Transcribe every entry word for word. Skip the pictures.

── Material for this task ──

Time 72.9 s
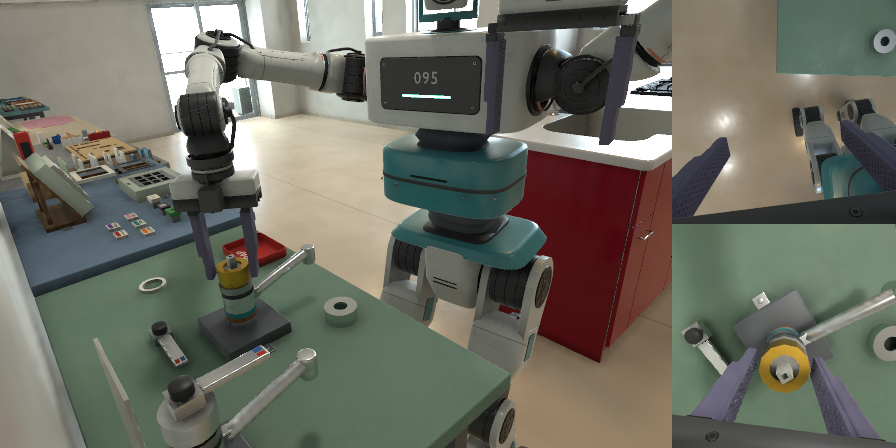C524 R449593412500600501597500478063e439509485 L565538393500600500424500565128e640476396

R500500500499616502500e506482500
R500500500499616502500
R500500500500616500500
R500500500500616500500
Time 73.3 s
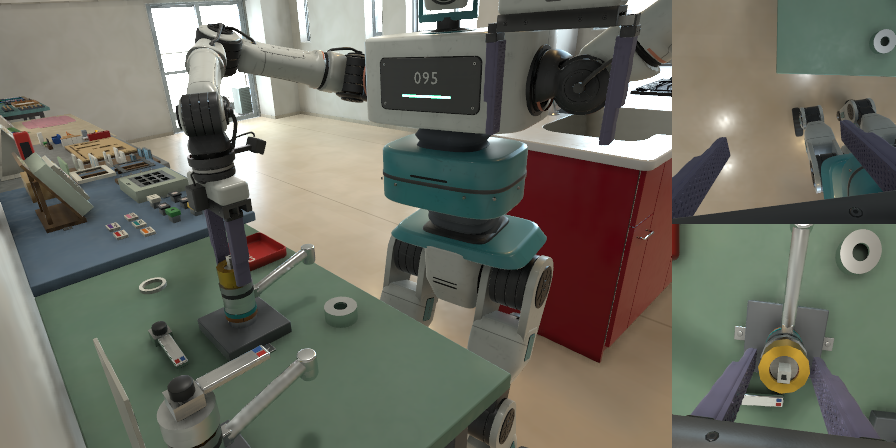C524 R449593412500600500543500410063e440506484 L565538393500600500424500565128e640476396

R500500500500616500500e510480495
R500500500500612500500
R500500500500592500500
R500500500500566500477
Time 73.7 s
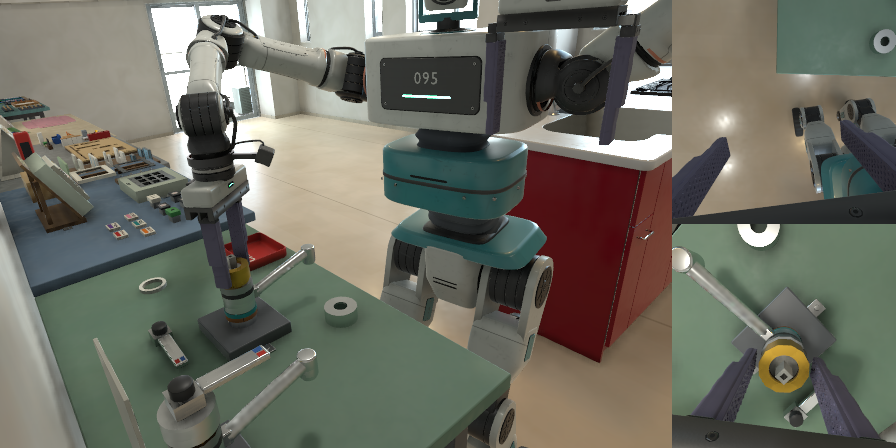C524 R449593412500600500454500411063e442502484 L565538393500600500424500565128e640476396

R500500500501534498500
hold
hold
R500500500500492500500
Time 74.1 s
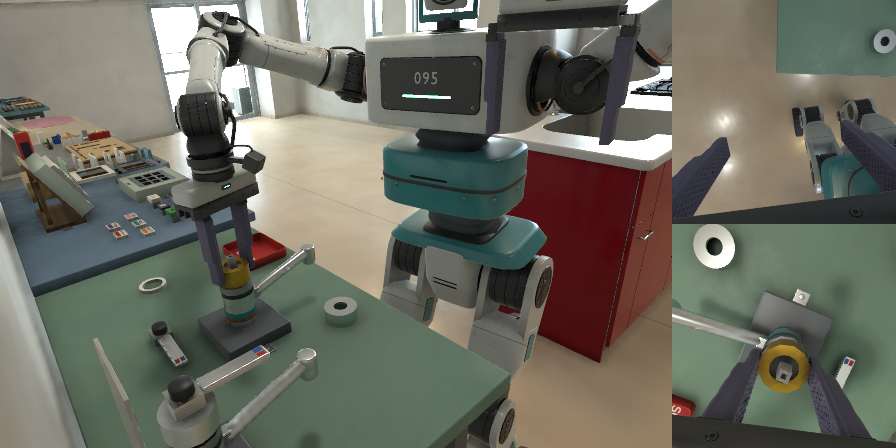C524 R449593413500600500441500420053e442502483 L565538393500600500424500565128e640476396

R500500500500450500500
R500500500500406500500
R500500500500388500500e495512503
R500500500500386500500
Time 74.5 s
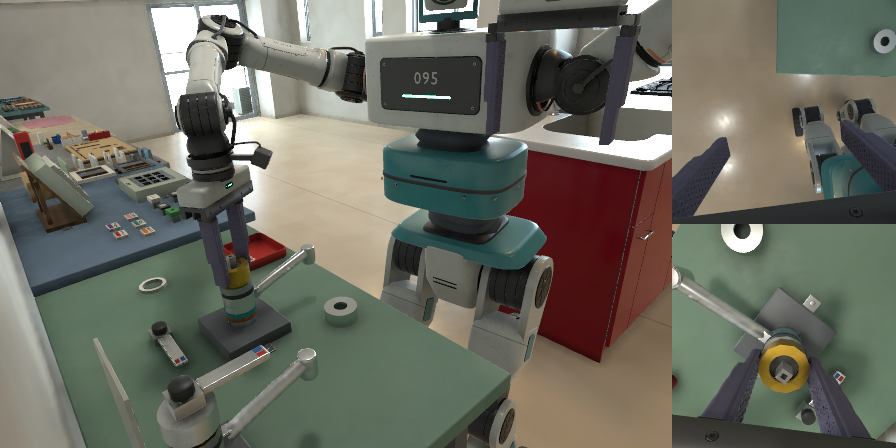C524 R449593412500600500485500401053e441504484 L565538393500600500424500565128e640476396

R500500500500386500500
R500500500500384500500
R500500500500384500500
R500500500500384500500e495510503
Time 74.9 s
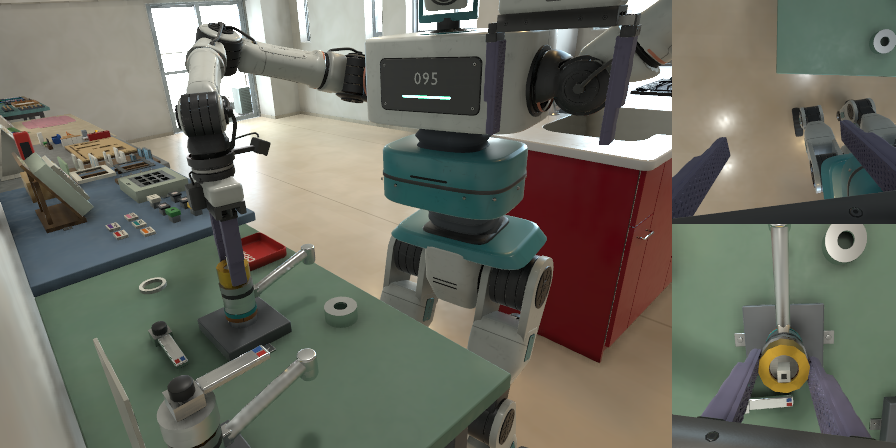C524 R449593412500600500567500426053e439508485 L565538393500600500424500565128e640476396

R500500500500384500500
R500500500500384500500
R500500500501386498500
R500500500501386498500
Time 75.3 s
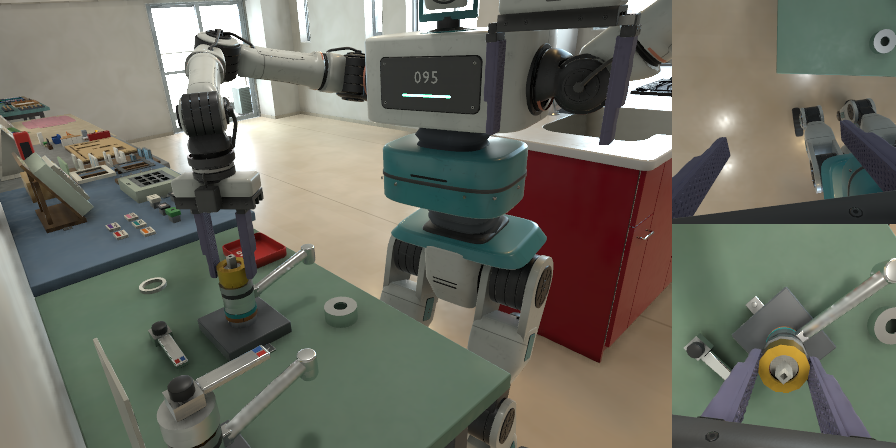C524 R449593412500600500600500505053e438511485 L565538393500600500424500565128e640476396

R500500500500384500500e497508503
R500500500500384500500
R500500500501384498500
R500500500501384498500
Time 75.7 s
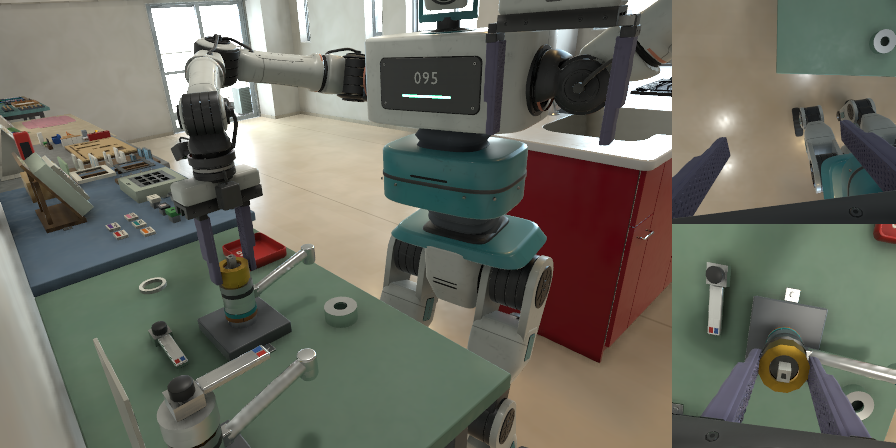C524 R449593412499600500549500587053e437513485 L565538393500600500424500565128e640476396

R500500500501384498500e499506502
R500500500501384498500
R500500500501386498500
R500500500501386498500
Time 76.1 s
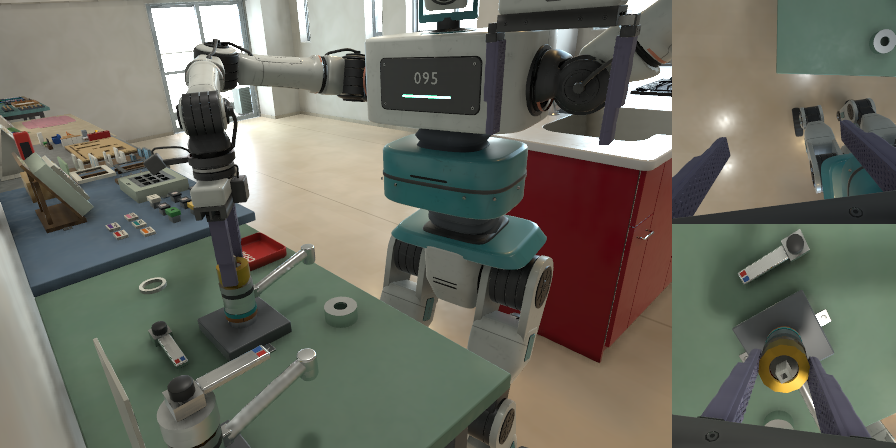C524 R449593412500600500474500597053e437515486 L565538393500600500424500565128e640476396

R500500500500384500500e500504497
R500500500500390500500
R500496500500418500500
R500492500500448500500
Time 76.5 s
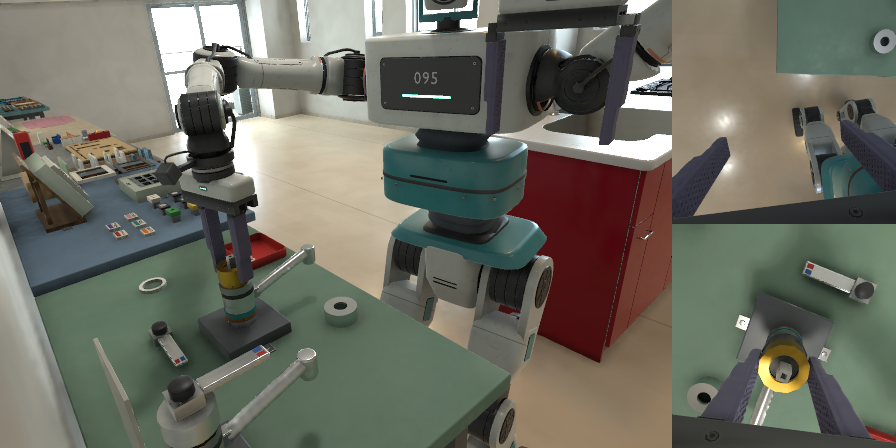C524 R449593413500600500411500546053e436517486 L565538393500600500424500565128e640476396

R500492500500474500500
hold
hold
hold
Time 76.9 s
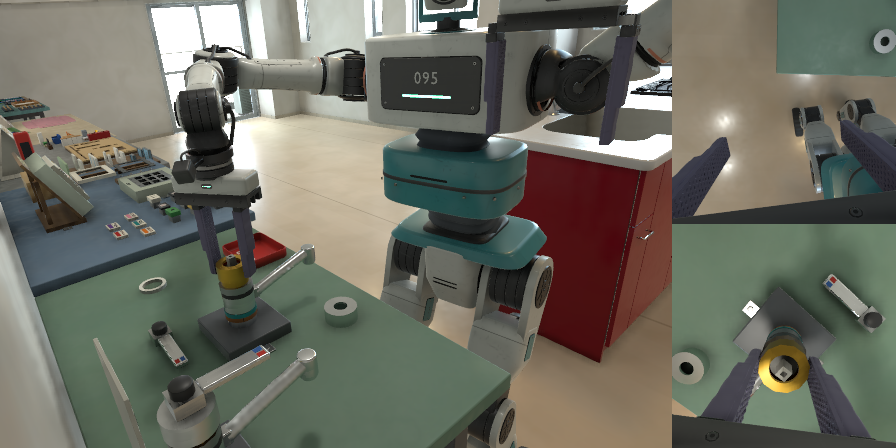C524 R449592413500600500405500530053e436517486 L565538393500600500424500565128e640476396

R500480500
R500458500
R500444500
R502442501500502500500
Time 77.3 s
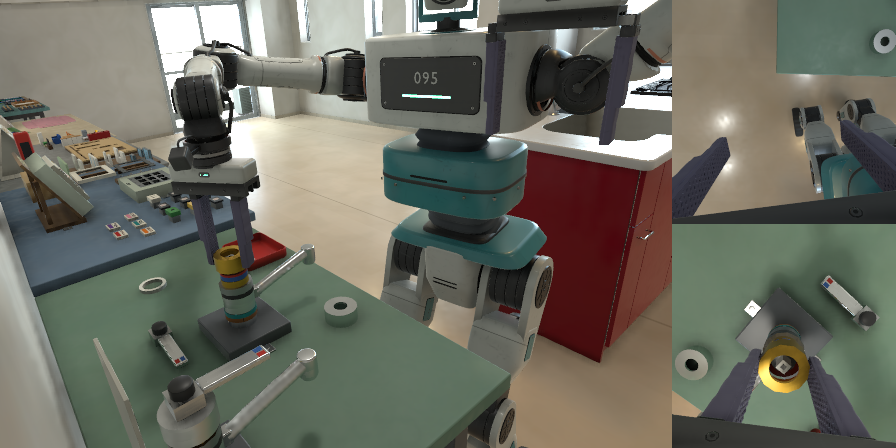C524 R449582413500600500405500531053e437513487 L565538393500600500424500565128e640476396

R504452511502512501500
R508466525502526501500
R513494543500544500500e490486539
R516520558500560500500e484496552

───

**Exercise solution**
Time 72.9 s
C524 R449593412500600501597500478063e439509485 L565538393500600500424500565128e640476396

R500500500499616502500e506482500
R500500500499616502500
R500500500500616500500
R500500500500616500500
Time 73.3 s
C524 R449593412500600500543500410063e440506484 L565538393500600500424500565128e640476396

R500500500500616500500e510480495
R500500500500612500500
R500500500500592500500
R500500500500566500477
Time 73.7 s
C524 R449593412500600500454500411063e442502484 L565538393500600500424500565128e640476396

R500500500501534498500
hold
hold
R500500500500492500500
Time 74.1 s
C524 R449593413500600500441500420053e442502483 L565538393500600500424500565128e640476396

R500500500500450500500
R500500500500406500500
R500500500500388500500e495512503
R500500500500386500500
Time 74.5 s
C524 R449593412500600500485500401053e441504484 L565538393500600500424500565128e640476396

R500500500500386500500
R500500500500384500500
R500500500500384500500
R500500500500384500500e495510503
Time 74.9 s
C524 R449593412500600500567500426053e439508485 L565538393500600500424500565128e640476396

R500500500500384500500
R500500500500384500500
R500500500501386498500
R500500500501386498500
Time 75.3 s
C524 R449593412500600500600500505053e438511485 L565538393500600500424500565128e640476396

R500500500500384500500e497508503
R500500500500384500500
R500500500501384498500
R500500500501384498500
Time 75.7 s
C524 R449593412499600500549500587053e437513485 L565538393500600500424500565128e640476396

R500500500501384498500e499506502
R500500500501384498500
R500500500501386498500
R500500500501386498500
Time 76.1 s
C524 R449593412500600500474500597053e437515486 L565538393500600500424500565128e640476396

R500500500500384500500e500504497
R500500500500390500500
R500496500500418500500
R500492500500448500500
Time 76.5 s
C524 R449593413500600500411500546053e436517486 L565538393500600500424500565128e640476396

R500492500500474500500
hold
hold
hold
Time 76.9 s
C524 R449592413500600500405500530053e436517486 L565538393500600500424500565128e640476396

R500480500
R500458500
R500444500
R502442501500502500500
Time 77.3 s
C524 R449582413500600500405500531053e437513487 L565538393500600500424500565128e640476396

R504452511502512501500
R508466525502526501500
R513494543500544500500e490486539
R516520558500560500500e484496552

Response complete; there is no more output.